41) [T] Subtract the infinite series of $$\displaystyle ln(1−x)$$ from $$\displaystyle ln(1+x)$$ to get a power series for $$\displaystyle ln(\frac{1+x}{1−x})$$. Evaluate at $$\displaystyle x=\frac{1}{3}$$. What is the smallest N such that the Nth partial sum of this series approximates $$\displaystyle ln(2)$$ with an error less than 0.001?

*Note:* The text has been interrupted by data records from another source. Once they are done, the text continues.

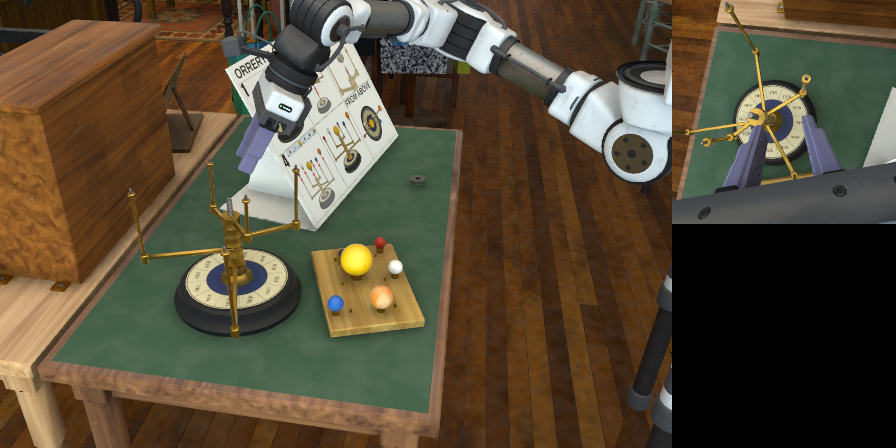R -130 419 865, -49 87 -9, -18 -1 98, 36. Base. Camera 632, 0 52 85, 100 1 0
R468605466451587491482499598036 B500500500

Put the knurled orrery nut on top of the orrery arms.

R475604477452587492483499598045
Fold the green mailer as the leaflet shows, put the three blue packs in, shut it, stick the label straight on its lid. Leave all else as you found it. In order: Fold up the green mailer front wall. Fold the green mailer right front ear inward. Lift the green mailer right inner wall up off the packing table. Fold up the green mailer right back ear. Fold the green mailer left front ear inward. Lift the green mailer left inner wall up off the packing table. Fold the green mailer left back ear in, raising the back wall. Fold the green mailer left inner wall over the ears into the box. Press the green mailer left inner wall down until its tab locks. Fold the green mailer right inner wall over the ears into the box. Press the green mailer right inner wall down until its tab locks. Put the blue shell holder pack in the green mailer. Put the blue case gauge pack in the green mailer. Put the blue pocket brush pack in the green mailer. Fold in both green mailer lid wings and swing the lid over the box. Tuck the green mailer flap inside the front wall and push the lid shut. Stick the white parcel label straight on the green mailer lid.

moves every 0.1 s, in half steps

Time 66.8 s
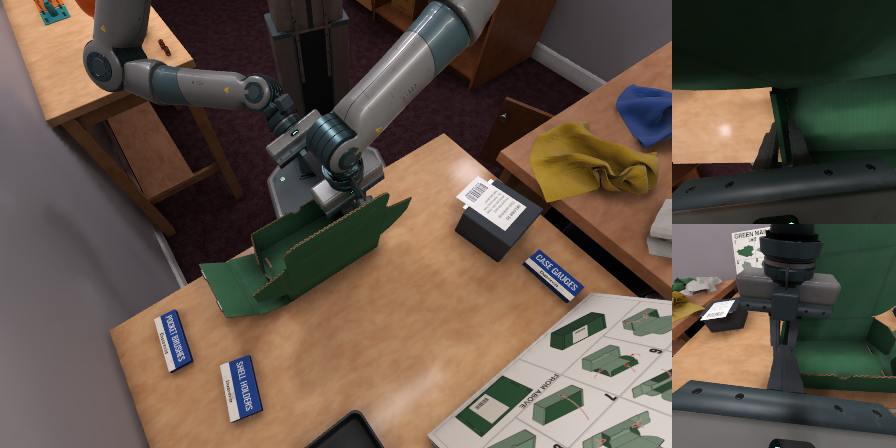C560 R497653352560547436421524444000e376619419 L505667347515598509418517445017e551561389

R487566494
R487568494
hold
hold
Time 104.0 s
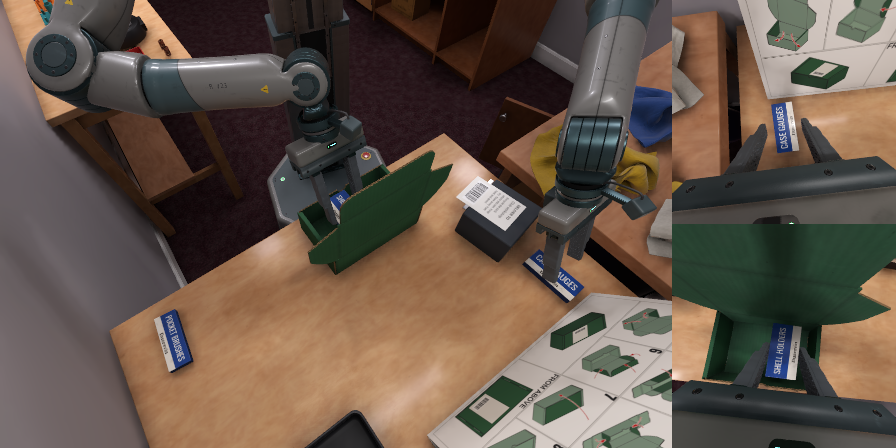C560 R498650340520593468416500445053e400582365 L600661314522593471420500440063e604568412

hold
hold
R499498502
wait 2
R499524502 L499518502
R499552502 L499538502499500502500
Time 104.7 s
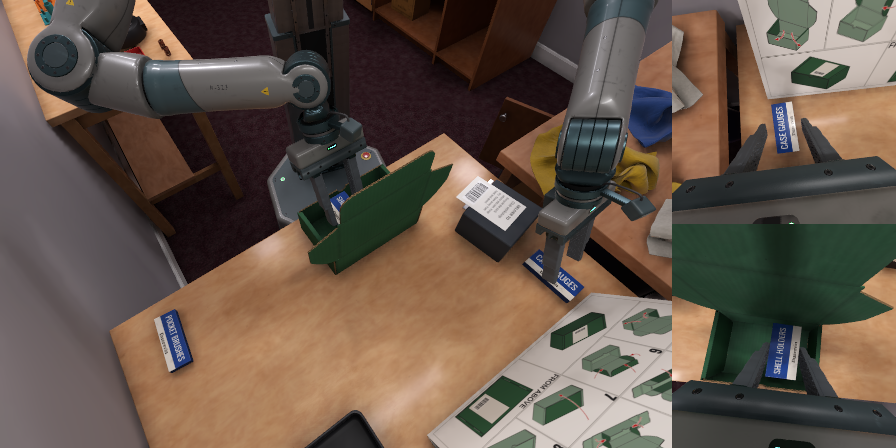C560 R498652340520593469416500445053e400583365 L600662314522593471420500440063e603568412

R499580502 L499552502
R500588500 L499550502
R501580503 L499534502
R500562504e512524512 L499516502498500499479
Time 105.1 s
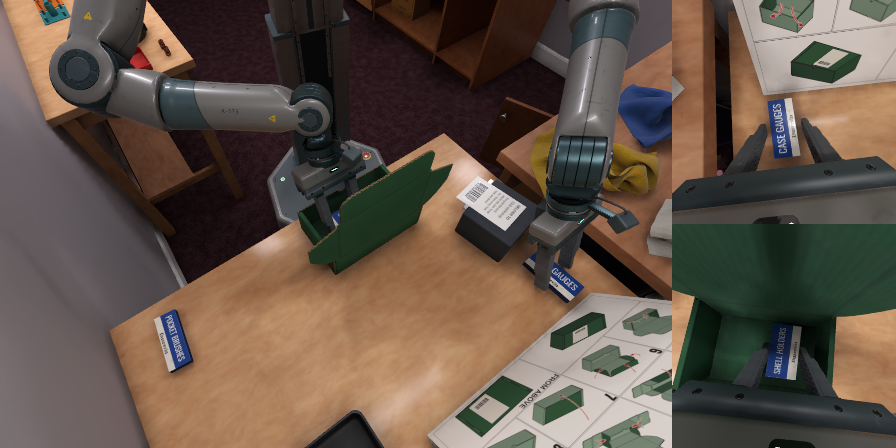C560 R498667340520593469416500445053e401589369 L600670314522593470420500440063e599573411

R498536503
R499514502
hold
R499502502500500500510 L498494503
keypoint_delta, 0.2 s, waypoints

Solution: We have $$\displaystyle ln(1−x)=−\sum_{n=1}^∞\frac{x^n}{n}$$ so $$\displaystyle ln(1+x)=\sum_{n=1}^∞(−1)^{n−1}\frac{x^n}{n}$$. Thus, $$\displaystyle ln(\frac{1+x}{1−x})=\sum_{n=1}^∞(1+(−1)^{n−1})\frac{x^n}{n}=2\sum_{n=1}^∞\frac{x^{2n−1}}{2n−1}$$. When $$\displaystyle x=\frac{1}{3}$$ we obtain $$\displaystyle ln(2)=2\sum_{n=1}^∞\frac{1}{3^{2n−1}(2n−1)}$$. We have $$\displaystyle 2\sum_{n=1}^3\frac{1}{3^{2n−1}(2n−1)}=0.69300…$$, while $$\displaystyle 2\sum_{n=1}^4\frac{1}{3^{2n−1}(2n−1)}=0.69313…$$ and $$\displaystyle ln(2)=0.69314…;$$ therefore, $$\displaystyle N=4$$.

In the following exercises, using a substitution if indicated, express each series in terms of elementary functions and find the radius of convergence of the sum.

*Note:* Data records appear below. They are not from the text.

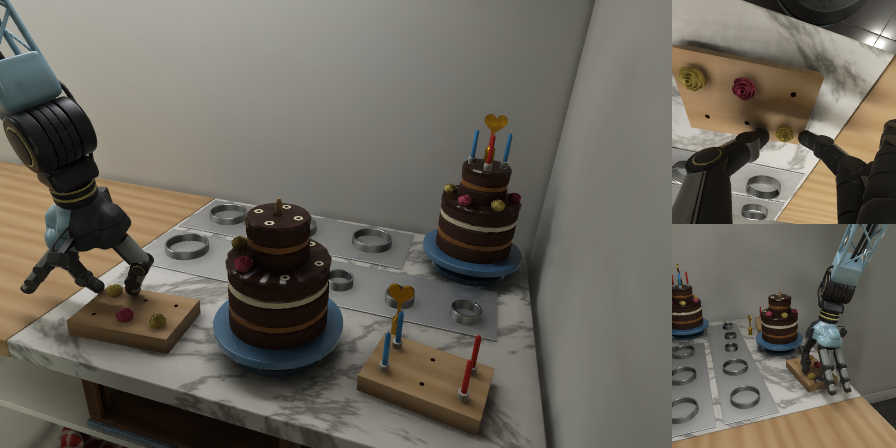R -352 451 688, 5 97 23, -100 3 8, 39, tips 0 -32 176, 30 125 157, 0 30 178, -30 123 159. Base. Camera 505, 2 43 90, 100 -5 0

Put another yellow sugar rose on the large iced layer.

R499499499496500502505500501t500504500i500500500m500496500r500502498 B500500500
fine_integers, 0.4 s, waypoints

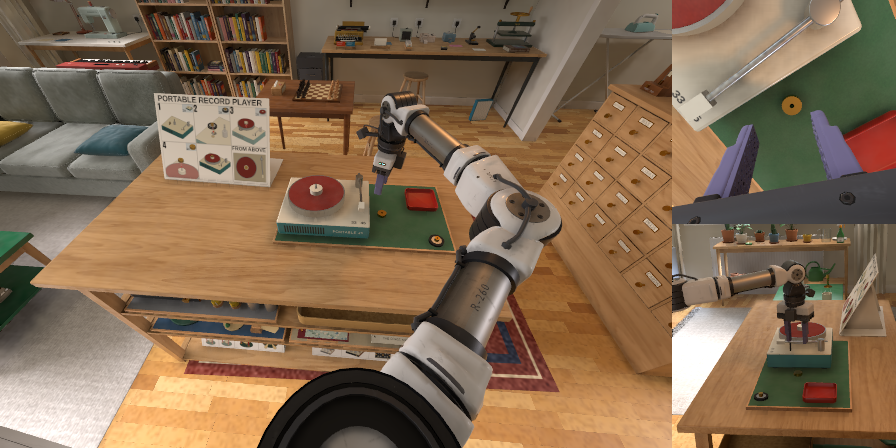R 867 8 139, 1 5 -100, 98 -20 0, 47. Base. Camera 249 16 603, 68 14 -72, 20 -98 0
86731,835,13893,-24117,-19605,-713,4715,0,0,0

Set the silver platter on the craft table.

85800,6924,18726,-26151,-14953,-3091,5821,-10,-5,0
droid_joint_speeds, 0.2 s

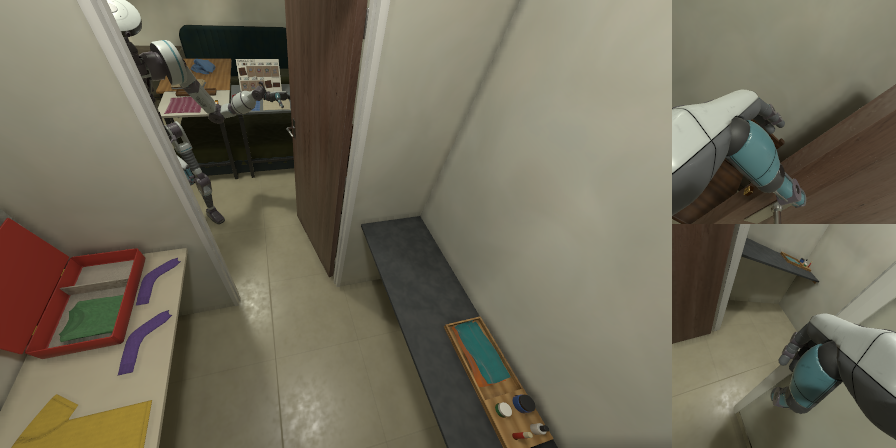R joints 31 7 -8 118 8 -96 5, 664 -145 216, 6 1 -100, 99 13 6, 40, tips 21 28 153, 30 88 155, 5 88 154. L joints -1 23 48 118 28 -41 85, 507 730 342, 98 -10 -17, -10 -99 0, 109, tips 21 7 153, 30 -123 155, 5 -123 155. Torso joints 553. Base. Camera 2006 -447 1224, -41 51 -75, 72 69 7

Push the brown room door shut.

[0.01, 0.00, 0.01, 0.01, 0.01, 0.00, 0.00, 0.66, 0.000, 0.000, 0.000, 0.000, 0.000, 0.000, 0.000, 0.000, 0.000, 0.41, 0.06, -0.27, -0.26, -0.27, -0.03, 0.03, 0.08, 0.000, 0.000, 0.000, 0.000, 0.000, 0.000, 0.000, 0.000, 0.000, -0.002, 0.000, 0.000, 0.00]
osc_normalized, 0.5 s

42) $$\displaystyle \sum_{k=0}^∞(x^k−x^{2k+1})$$

43) $$\displaystyle \sum_{k=1}^∞\frac{x^{3k}}{6k}$$

Solution: $$\displaystyle \sum_{k=1}^∞\frac{x^k}{k}=−ln(1−x)$$ so $$\displaystyle \sum_{k=1}6∞\frac{x^{3k}}{6k}=−\frac{1}{6}ln(1−x^3)$$. The radius of convergence is equal to 1 by the ratio test.

44) $$\displaystyle \sum_{k=1}^∞(1+x^2)^{−k}$$ using $$\displaystyle y=\frac{1}{1+x^2}$$

45) $$\displaystyle \sum_{k=1}^∞2^{−kx}$$ using $$\displaystyle y=2^{−x}$$

Solution: If $$\displaystyle y=2^{−x}$$, then $$\displaystyle \sum_{k=1}^∞y^k=\frac{y}{1−y}=\frac{2^{−x}}{1−2^{−x}}=\frac{1}{2^x−1}$$. If $$\displaystyle a_k=2^{−kx}$$, then $$\displaystyle \frac{a_{k+1}}{a_k}=2^{−x}<1$$ when $$\displaystyle x>0$$. So the series converges for all $$\displaystyle x>0$$.

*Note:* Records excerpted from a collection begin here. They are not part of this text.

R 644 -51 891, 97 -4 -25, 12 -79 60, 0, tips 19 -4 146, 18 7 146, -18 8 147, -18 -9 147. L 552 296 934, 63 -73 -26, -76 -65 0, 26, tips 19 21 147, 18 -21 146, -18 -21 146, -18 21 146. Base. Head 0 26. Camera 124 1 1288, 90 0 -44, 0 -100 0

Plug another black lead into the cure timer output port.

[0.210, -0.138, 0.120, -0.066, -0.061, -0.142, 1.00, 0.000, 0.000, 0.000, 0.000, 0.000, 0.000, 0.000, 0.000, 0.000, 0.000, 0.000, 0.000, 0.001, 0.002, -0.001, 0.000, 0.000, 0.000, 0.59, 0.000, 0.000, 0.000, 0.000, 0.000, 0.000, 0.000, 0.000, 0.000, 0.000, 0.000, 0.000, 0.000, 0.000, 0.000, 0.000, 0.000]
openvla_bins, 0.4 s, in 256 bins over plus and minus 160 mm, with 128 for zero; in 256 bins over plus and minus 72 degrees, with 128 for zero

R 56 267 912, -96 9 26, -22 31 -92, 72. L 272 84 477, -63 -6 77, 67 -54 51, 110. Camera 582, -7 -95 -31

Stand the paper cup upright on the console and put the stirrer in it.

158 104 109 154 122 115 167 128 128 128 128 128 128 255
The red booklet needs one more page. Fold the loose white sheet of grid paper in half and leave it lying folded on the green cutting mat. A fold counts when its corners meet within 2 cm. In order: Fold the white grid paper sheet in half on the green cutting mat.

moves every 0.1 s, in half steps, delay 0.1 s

46) Show that, up to powers $$\displaystyle x^3$$ and $$\displaystyle y^3$$, $$\displaystyle E(x)=\sum_{n=0}^∞\frac{x^n}{n!}$$ satisfies $$\displaystyle E(x+y)=E(x)E(y)$$.

47) Differentiate the series $$\displaystyle E(x)=\sum_{n=0}^∞\frac{x^n}{n!}$$ term-by-term to show that $$\displaystyle E(x)$$ is equal to its derivative.

48) Show that if $$\displaystyle f(x)=\sum_{n=0}^∞a_nx^n$$ is a sum of even powers, that is, $$\displaystyle a_n=0$$ if $$\displaystyle n$$ is odd, then $$\displaystyle F=∫^x_0f(t)dt$$ is a sum of odd powers, while if I is a sum of odd powers, then F is a sum of even powers.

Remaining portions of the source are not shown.